Report created on May 26, 2026

Risk profile Info

4/7
Balanced
Less risk More risk

Diversification profile Info

3/5
Moderately Diversified
Less diversification More diversification

This portfolio is a simple four‑ETF, 100% equity mix built around broad global exposure plus value tilts. Half the allocation goes to a global all‑country index, creating a diversified core. Another 20% sits in a US large‑cap index, reinforcing the US weighting. The remaining 30% is split between developed and emerging markets value factor funds, which deliberately lean into cheaper‑priced stocks. Structurally, this is a straightforward, buy‑and‑hold style equity portfolio with no bonds or cash buffers. That clarity makes the behaviour easier to understand: it is designed to move with global stock markets, with an added twist from the value-tilted pieces that can cause it to behave differently from a plain index at times.

Growth Info

Over the measured period, €1,000 grew to about €1,782, a compound annual growth rate (CAGR) of 25.28%. CAGR is like average speed on a long drive, smoothing out bumps along the way. This comfortably outpaced both the US market and global market benchmarks, which delivered CAGRs of 21.91% and 20.85%. The portfolio’s worst peak‑to‑trough drop, or max drawdown, was -20.77%, similar to the benchmarks’ declines. The quick recovery within about five months suggests drawdowns, while sharp, have not been unusually prolonged. Only 27 trading days made up 90% of returns, underlining how a handful of strong days can drive overall performance and why staying invested has historically mattered.

Projection Info

The Monte Carlo projection uses past return and volatility patterns to simulate 1,000 possible future paths for the portfolio over 15 years.

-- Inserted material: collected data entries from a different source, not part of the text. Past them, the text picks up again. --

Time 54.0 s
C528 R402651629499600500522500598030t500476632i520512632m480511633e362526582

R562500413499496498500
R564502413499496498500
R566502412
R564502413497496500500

Think of it as running many “what if” weather forecasts for markets instead of just one straight-line prediction. The median outcome shows €1,000 potentially becoming about €2,760, with a central band from roughly €1,814 to €4,165. There’s also a wide possible range from around €923 to €7,802, reflecting that markets can deliver very different results over long stretches. An overall simulated annualised return of 8.08% is more modest than the recent historical CAGR, illustrating that past high returns do not automatically continue and that future outcomes can vary a lot.

Asset classes Info

  • Stocks
    100%

All holdings in this portfolio are equity ETFs, so the asset class split is a clean 100% stocks and 0% bonds or alternatives. That makes the overall risk profile directly tied to share market movements, without the dampening effect that bonds or cash can provide in downturns. From a diversification point of view, the portfolio spreads risk within equities across many companies and countries, but does not diversify across different asset classes. Many broad “balanced” reference portfolios mix equities and bonds; in contrast, this structure behaves more like a pure growth engine, which historically offers higher potential returns but also more pronounced ups and downs along the way.

Sectors Info

  • Technology
    34%
  • Financials
    15%
  • Industrials
    9%
  • Consumer Discretionary
    9%
  • Telecommunications
    8%
  • Health Care
    7%
  • Energy
    5%
  • Consumer Staples
    4%
  • Basic Materials
    4%
  • Utilities
    2%
  • Real Estate
    2%

Sector exposure is clearly tilted toward technology at 34%, with the next largest areas being financials at 15% and industrials and consumer discretionary at 9% each. This is somewhat tech‑heavier than many global benchmarks, where technology is large but not always this dominant. A tech‑heavy profile can benefit strongly when innovation and digital platforms lead market gains, but it may feel sharper swings during periods of rising interest rates or when sentiment turns against growth‑oriented businesses. The presence of more defensive areas like health care, consumer staples, and utilities, though smaller, still offers some balance by providing exposure to sectors that often behave differently across economic cycles.

Regions Info

  • North America
    62%
  • Europe Developed
    12%
  • Asia Developed
    10%
  • Asia Emerging
    6%
  • Japan
    6%
  • Latin America
    2%
  • Africa/Middle East
    1%
  • Australasia
    1%

Geographically, the portfolio leans strongly into North America at 62%, compared with many global indices where the US is also dominant but sometimes a little lower. Europe developed at 12% and Asia developed at 10% provide additional anchors, while Japan and emerging regions add further spread. Exposure to Asia emerging (6%), Latin America (2%), and Africa/Middle East (1%) offers a foothold in faster‑growing but more volatile markets. Overall, this mirrors the common global pattern of US leadership with meaningful, though smaller, weights elsewhere. That alignment with global market weights supports broad diversification, while still accepting that a lot of portfolio behaviour will be driven by what happens in the US.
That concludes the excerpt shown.